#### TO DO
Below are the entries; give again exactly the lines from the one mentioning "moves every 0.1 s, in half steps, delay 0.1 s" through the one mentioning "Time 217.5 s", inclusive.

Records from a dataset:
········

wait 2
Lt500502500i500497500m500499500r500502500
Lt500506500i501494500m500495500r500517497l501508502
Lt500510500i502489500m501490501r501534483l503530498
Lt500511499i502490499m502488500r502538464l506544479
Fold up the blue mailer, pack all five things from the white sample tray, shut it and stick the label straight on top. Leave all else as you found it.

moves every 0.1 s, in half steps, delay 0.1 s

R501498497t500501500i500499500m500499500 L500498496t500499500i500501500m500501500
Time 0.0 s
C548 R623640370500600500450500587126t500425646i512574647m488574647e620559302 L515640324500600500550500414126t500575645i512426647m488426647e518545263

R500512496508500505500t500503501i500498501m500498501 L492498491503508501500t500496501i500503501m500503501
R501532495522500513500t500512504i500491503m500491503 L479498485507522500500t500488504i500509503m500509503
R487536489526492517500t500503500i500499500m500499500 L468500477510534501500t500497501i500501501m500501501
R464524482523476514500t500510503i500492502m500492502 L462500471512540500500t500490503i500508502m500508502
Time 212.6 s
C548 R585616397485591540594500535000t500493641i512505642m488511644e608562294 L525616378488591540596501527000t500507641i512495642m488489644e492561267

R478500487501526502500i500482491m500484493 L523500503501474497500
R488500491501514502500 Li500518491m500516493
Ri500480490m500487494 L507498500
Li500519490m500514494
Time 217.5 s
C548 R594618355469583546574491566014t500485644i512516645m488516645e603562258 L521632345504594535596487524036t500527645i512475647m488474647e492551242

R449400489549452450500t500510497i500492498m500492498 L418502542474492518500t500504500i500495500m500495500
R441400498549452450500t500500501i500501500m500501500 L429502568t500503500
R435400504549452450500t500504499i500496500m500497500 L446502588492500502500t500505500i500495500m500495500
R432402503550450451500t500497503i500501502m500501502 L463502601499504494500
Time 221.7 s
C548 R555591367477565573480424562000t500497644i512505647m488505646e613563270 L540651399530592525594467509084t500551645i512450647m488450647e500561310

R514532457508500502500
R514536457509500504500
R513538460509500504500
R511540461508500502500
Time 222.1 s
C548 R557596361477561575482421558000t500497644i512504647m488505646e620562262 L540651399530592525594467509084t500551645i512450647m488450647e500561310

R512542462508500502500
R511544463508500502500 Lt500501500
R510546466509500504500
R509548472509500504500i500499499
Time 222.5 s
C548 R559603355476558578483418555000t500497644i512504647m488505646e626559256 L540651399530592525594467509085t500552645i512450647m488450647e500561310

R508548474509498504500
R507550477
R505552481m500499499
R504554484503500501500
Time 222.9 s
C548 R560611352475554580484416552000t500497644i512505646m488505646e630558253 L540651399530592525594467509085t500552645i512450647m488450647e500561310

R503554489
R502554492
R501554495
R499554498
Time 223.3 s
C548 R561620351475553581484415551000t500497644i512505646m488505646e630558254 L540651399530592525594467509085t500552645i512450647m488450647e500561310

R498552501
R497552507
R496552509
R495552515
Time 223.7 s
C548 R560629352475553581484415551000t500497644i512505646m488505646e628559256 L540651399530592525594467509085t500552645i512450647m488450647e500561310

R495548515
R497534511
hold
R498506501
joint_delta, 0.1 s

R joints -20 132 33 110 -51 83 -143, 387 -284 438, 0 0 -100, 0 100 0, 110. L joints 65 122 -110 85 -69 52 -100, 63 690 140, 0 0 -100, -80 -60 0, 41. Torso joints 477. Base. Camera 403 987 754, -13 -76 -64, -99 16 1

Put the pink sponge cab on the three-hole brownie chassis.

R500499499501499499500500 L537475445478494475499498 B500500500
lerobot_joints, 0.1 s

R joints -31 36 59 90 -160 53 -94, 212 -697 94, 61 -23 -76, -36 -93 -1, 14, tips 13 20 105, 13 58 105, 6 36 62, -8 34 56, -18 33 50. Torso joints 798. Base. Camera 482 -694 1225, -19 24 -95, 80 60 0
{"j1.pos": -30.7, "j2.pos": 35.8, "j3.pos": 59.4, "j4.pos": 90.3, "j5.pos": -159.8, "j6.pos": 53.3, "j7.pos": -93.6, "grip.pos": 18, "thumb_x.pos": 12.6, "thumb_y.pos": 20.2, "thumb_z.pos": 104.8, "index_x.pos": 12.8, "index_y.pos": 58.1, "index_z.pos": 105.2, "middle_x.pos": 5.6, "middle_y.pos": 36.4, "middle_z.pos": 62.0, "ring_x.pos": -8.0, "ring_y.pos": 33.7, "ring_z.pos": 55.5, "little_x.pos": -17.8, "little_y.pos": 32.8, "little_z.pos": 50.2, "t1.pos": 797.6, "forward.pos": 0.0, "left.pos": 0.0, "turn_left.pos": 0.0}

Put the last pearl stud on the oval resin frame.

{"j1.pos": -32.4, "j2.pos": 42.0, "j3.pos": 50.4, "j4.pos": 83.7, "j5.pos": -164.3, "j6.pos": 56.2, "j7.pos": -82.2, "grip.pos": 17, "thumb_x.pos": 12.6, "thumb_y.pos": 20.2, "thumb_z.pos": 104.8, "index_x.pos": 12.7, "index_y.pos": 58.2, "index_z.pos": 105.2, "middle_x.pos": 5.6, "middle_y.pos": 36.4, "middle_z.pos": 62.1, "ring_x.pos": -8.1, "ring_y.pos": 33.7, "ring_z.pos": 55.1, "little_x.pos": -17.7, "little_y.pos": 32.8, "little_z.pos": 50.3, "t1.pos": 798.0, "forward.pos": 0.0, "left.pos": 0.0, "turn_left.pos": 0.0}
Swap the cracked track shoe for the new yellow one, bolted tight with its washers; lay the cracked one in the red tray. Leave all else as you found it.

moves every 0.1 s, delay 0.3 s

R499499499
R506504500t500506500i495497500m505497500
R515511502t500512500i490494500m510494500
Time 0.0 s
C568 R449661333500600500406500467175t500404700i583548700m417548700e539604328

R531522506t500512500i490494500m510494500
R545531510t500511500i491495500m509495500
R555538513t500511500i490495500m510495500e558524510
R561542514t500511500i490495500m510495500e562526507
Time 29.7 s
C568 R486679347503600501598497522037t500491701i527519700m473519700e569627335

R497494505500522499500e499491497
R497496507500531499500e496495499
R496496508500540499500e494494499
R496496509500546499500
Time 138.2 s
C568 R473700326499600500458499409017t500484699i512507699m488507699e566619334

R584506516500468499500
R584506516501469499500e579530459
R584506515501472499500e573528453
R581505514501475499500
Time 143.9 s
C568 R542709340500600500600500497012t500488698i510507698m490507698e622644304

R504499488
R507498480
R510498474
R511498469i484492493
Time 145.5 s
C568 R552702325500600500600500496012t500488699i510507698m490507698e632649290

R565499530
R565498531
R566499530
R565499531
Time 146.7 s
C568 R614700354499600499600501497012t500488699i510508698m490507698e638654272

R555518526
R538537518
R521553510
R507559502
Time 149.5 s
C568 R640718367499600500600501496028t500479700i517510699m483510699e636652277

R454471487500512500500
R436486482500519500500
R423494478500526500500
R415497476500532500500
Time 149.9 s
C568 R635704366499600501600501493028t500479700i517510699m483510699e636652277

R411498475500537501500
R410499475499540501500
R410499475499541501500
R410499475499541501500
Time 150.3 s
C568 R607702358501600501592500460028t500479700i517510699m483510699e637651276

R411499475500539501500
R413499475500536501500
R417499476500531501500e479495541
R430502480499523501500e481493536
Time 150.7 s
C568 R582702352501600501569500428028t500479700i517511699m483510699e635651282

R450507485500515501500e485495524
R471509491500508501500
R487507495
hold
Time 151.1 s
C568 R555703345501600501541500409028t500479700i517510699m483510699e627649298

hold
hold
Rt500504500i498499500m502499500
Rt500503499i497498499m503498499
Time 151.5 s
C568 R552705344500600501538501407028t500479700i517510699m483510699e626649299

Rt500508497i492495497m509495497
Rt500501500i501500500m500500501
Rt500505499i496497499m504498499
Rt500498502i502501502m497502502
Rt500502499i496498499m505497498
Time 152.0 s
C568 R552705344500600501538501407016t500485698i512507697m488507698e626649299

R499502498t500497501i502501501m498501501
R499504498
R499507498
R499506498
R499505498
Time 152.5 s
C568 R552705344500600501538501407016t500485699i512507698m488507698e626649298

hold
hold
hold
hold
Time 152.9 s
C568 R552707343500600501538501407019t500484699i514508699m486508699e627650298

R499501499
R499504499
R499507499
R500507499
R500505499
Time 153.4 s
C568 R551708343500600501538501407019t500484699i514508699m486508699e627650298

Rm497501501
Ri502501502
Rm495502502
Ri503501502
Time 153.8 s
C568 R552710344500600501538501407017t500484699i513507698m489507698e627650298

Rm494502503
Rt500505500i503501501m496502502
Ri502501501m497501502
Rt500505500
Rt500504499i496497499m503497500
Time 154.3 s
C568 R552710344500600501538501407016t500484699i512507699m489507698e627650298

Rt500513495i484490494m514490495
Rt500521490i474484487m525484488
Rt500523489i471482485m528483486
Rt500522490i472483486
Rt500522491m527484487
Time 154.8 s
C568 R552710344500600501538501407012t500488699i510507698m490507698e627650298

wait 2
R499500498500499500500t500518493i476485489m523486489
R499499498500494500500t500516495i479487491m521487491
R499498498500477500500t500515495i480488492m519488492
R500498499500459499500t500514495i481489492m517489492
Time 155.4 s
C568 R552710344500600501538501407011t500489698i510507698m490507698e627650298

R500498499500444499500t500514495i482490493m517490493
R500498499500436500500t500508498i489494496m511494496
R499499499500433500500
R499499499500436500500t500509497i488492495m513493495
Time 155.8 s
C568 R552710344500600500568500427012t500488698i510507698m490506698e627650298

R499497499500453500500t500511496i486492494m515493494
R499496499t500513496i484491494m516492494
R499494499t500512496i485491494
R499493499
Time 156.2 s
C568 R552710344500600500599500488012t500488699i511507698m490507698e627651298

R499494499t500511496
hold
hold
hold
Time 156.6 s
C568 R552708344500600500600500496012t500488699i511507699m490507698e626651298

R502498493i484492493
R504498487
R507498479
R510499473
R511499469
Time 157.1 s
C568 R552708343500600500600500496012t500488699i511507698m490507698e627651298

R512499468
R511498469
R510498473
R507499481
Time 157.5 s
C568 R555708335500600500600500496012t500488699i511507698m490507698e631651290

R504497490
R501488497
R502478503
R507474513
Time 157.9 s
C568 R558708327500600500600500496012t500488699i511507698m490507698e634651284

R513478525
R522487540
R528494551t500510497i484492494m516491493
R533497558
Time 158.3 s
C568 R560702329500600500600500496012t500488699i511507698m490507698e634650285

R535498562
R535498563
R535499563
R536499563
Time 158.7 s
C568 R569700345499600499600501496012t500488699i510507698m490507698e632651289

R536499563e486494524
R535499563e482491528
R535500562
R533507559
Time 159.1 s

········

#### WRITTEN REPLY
moves every 0.1 s, in half steps, delay 0.1 s

R501498497t500501500i500499500m500499500 L500498496t500499500i500501500m500501500
Time 0.0 s
C548 R623640370500600500450500587126t500425646i512574647m488574647e620559302 L515640324500600500550500414126t500575645i512426647m488426647e518545263

R500512496508500505500t500503501i500498501m500498501 L492498491503508501500t500496501i500503501m500503501
R501532495522500513500t500512504i500491503m500491503 L479498485507522500500t500488504i500509503m500509503
R487536489526492517500t500503500i500499500m500499500 L468500477510534501500t500497501i500501501m500501501
R464524482523476514500t500510503i500492502m500492502 L462500471512540500500t500490503i500508502m500508502
Time 212.6 s
C548 R585616397485591540594500535000t500493641i512505642m488511644e608562294 L525616378488591540596501527000t500507641i512495642m488489644e492561267

R478500487501526502500i500482491m500484493 L523500503501474497500
R488500491501514502500 Li500518491m500516493
Ri500480490m500487494 L507498500
Li500519490m500514494
Time 217.5 s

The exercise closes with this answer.